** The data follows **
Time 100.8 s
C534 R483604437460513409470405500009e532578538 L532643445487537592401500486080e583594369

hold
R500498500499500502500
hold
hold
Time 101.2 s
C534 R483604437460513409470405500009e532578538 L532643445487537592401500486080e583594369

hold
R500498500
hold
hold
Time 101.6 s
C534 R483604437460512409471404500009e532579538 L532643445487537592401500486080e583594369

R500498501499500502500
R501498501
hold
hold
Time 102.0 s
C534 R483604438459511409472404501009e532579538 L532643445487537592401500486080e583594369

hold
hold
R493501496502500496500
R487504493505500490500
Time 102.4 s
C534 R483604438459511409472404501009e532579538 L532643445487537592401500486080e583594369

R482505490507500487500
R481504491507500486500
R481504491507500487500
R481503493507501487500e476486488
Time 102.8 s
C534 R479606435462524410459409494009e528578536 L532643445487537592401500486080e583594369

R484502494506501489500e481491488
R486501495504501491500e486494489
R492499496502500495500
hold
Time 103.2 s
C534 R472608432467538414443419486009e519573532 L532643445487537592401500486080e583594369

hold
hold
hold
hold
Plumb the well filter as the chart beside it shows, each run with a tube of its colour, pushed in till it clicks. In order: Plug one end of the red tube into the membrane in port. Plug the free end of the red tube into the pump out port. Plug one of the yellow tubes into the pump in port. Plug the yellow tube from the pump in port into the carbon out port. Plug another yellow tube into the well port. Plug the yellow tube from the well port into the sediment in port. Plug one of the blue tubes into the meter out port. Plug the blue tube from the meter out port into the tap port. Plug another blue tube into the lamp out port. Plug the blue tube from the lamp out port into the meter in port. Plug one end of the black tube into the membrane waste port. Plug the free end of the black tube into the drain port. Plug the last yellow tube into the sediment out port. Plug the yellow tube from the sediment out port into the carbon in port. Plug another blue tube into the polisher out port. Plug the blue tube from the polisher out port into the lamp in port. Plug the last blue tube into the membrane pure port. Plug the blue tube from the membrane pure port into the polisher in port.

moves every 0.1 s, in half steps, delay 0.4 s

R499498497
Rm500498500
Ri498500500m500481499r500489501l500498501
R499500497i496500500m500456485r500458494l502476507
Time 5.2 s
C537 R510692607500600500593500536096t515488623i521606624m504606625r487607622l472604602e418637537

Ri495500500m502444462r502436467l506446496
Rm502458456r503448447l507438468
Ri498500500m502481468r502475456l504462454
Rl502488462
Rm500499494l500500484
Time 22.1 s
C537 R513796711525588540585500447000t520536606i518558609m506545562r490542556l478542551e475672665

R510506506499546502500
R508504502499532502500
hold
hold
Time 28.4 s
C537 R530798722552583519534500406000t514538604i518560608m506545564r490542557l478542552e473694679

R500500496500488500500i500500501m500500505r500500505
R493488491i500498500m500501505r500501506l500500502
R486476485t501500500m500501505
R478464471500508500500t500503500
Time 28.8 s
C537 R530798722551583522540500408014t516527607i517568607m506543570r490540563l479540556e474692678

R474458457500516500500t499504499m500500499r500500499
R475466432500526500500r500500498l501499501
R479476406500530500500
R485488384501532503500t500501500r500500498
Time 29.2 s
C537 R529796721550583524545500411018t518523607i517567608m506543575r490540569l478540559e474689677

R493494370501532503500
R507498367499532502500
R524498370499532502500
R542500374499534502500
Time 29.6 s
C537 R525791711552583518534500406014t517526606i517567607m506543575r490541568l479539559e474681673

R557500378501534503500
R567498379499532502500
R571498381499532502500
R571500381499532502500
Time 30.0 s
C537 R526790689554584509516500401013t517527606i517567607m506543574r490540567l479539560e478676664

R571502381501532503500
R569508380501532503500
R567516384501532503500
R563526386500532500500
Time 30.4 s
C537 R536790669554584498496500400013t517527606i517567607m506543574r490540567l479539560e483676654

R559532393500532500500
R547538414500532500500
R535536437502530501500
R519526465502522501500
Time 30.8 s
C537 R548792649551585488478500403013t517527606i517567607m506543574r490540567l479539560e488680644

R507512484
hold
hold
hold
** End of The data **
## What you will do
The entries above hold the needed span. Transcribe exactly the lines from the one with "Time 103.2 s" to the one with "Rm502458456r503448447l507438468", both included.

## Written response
Time 103.2 s
C534 R472608432467538414443419486009e519573532 L532643445487537592401500486080e583594369

hold
hold
hold
hold
Plumb the well filter as the chart beside it shows, each run with a tube of its colour, pushed in till it clicks. In order: Plug one end of the red tube into the membrane in port. Plug the free end of the red tube into the pump out port. Plug one of the yellow tubes into the pump in port. Plug the yellow tube from the pump in port into the carbon out port. Plug another yellow tube into the well port. Plug the yellow tube from the well port into the sediment in port. Plug one of the blue tubes into the meter out port. Plug the blue tube from the meter out port into the tap port. Plug another blue tube into the lamp out port. Plug the blue tube from the lamp out port into the meter in port. Plug one end of the black tube into the membrane waste port. Plug the free end of the black tube into the drain port. Plug the last yellow tube into the sediment out port. Plug the yellow tube from the sediment out port into the carbon in port. Plug another blue tube into the polisher out port. Plug the blue tube from the polisher out port into the lamp in port. Plug the last blue tube into the membrane pure port. Plug the blue tube from the membrane pure port into the polisher in port.

moves every 0.1 s, in half steps, delay 0.4 s

R499498497
Rm500498500
Ri498500500m500481499r500489501l500498501
R499500497i496500500m500456485r500458494l502476507
Time 5.2 s
C537 R510692607500600500593500536096t515488623i521606624m504606625r487607622l472604602e418637537

Ri495500500m502444462r502436467l506446496
Rm502458456r503448447l507438468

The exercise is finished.